Дом построен в псевдорусском стиле, очень модном на рубеже XIX – ХХ вв. Гармонично и красиво смотрятся на фасаде многочисленные декоративные башенки, шатры, арки и колонны. Денег на свой «терем» Игумнов не жалел: кирпич заказал в Голландии, украшающие фасад изразцы - на знаменитом фарфоровом заводе Матвея Кузнецова. Поражало неслыханной роскошью и внутреннее убранство: мебель эпохи «короля-солнца» Людовика XIV, великолепные французские гобелены XVII столетия. Знал бы купец, что, спустя десятилетия, в его доме разместится резиденция посла Франции.

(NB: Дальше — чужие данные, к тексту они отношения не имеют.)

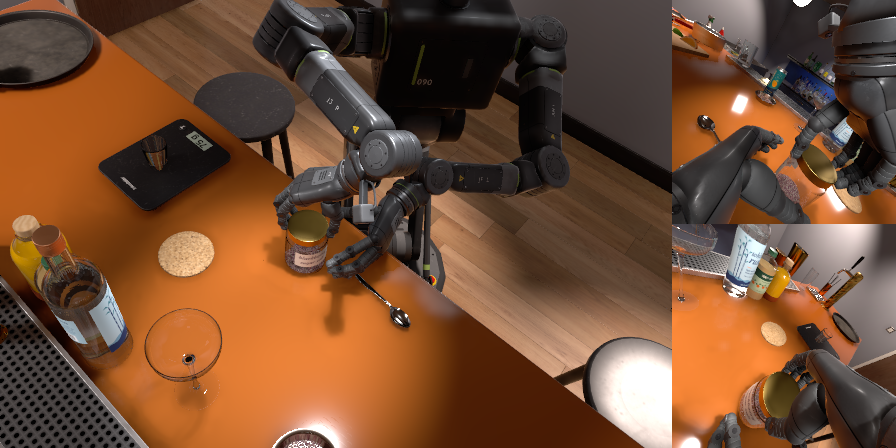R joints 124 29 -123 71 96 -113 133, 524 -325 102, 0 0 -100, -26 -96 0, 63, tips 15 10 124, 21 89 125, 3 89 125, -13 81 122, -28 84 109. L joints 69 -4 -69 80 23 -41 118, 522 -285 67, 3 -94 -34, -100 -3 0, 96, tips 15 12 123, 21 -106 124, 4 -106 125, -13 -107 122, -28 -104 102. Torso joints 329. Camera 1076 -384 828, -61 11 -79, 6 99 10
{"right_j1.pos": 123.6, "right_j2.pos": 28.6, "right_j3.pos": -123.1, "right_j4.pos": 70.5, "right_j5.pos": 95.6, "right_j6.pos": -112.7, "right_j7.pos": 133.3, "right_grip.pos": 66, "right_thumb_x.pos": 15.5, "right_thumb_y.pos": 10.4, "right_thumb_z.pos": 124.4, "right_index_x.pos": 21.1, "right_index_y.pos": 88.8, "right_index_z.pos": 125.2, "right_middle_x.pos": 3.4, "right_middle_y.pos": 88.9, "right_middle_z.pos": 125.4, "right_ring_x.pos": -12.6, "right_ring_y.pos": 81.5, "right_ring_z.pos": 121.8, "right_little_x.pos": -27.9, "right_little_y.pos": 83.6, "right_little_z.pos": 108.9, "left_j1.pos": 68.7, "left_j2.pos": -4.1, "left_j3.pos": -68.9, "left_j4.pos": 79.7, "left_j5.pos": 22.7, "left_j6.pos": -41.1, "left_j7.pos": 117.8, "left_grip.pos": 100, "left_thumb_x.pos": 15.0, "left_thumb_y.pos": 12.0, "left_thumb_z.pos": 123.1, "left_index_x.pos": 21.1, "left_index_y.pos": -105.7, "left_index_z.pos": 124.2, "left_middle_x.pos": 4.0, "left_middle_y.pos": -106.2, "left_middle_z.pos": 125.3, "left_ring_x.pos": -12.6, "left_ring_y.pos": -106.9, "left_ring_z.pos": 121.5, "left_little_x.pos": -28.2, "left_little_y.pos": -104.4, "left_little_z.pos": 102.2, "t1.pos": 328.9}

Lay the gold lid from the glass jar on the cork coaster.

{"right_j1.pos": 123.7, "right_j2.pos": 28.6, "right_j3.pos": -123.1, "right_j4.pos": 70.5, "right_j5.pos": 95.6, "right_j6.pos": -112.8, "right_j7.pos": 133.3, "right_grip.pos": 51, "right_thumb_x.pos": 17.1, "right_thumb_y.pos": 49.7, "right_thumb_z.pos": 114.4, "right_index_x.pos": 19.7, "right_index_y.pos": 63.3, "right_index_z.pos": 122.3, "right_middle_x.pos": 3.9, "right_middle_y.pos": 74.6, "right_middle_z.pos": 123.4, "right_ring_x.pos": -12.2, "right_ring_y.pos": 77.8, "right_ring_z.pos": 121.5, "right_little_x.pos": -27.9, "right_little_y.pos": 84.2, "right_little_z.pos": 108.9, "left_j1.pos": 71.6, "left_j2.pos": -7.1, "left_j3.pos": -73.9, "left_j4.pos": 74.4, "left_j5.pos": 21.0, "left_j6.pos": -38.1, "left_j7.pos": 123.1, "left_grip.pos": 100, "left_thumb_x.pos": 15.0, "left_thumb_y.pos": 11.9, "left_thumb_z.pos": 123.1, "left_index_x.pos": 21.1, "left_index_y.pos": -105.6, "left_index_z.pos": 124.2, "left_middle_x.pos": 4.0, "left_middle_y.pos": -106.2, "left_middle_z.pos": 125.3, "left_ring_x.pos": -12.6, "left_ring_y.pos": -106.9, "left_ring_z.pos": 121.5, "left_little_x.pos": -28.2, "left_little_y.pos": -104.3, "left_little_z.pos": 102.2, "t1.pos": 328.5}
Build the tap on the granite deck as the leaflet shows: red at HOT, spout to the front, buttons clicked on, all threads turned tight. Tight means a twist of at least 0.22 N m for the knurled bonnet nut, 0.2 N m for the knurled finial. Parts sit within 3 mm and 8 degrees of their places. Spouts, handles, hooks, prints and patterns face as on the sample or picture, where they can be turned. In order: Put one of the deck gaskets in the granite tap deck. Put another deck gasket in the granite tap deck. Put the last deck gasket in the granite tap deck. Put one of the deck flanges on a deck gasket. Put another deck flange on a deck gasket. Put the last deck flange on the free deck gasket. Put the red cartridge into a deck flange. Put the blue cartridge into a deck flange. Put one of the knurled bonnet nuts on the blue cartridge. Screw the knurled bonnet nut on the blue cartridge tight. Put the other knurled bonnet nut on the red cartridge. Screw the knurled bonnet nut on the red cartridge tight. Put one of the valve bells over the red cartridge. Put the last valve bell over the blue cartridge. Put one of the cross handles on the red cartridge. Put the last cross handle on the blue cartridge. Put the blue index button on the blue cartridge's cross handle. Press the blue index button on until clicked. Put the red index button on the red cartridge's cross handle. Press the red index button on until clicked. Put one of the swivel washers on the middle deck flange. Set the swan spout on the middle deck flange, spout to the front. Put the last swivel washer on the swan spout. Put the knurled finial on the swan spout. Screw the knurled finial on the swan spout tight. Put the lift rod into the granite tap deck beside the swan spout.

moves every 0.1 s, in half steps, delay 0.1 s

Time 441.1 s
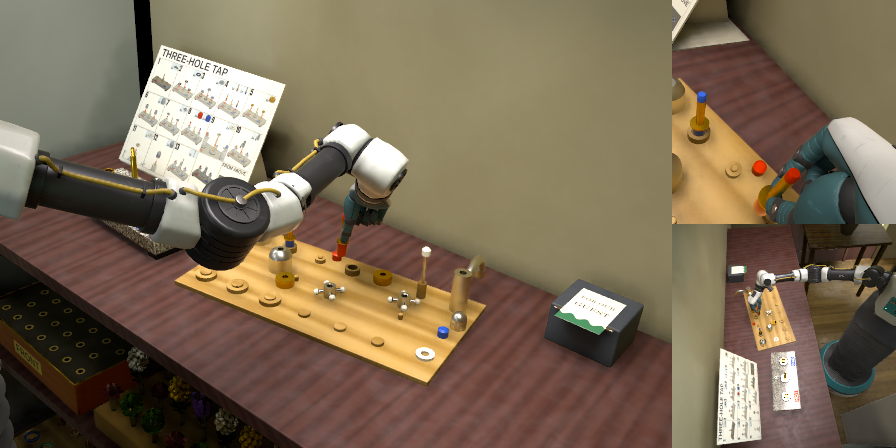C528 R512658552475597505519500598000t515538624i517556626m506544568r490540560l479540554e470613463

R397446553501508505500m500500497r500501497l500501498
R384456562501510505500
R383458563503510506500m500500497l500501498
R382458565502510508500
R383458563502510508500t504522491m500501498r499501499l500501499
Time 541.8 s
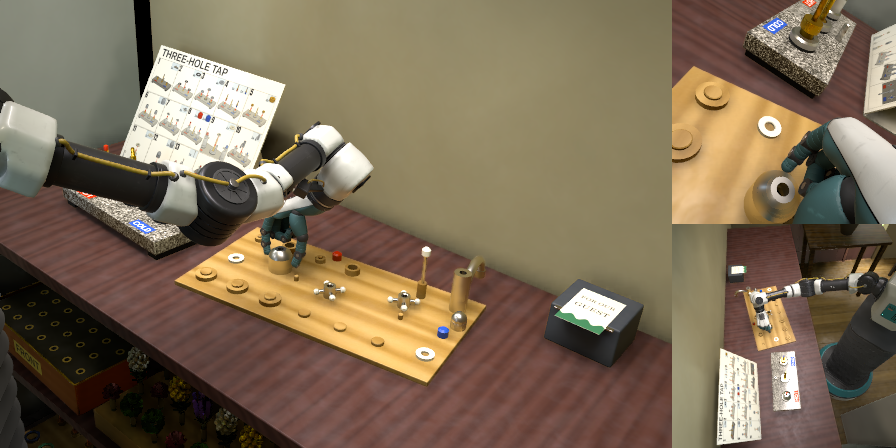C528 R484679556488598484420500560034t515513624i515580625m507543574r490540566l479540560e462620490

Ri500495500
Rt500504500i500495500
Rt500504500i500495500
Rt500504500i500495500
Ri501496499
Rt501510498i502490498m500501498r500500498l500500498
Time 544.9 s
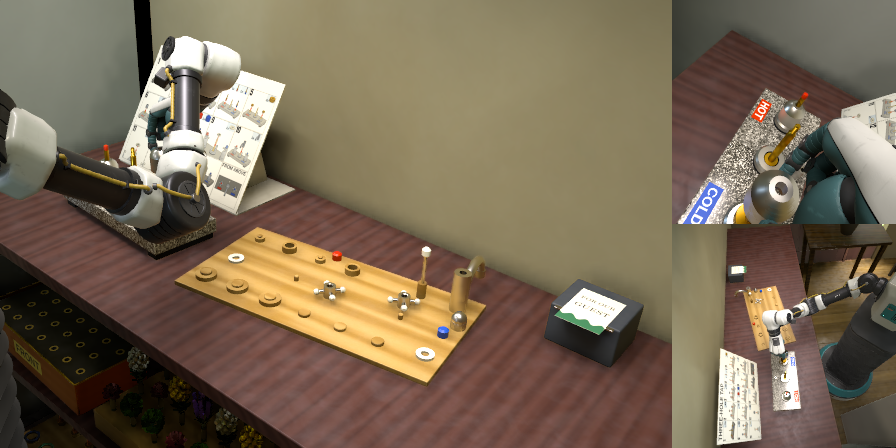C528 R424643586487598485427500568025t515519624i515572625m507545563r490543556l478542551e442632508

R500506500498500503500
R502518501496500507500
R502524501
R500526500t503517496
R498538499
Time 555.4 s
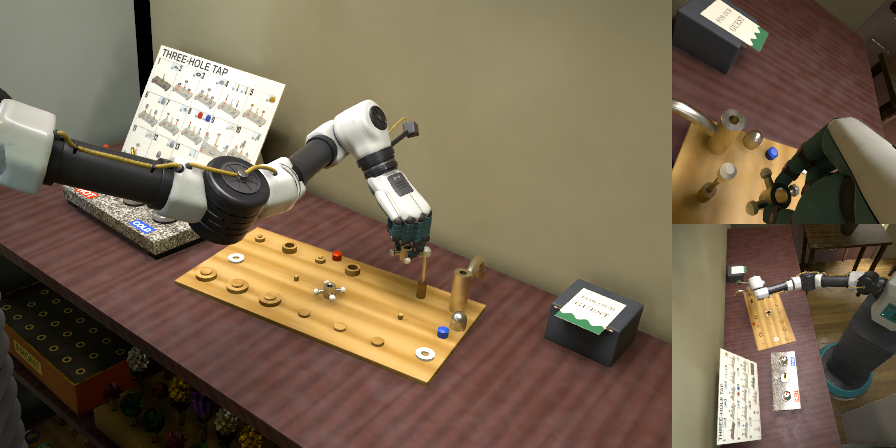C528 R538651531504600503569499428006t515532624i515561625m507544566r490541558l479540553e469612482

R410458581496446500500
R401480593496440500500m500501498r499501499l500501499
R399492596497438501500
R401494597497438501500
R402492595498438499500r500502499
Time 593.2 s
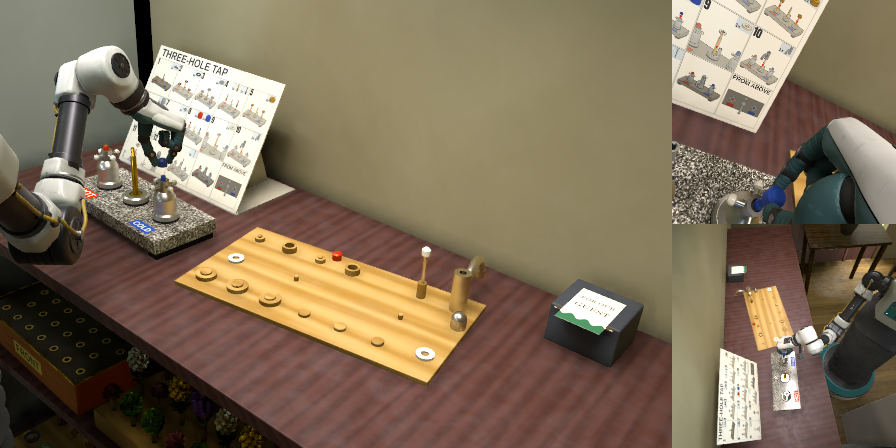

Строительство завершилось в 1895 г., Игумнов шумно и торжественно справил новоселье. О его доме заговорила вся Москва, но вовсе не так, как ожидал самолюбивый ярославец. «Псевдорусский» стиль ещё только начинал своё победное шествие по императорской России, поэтому непривычной к нему консервативной московской публике не понравились «пестрота» и «вычурность» особняка. Игумнова называли эксцентричным чудаком, досталось и Поздееву, которого нещадно критиковали коллеги-архитекторы. Поговаривали, что зодчий не вынес насмешек и покончил жизнь самоубийством, однако, на самом деле Поздеева сгубила тяжёлая болезнь. Признание пришло к мастеру, как и ко многим выдающимся людям, лишь после смерти.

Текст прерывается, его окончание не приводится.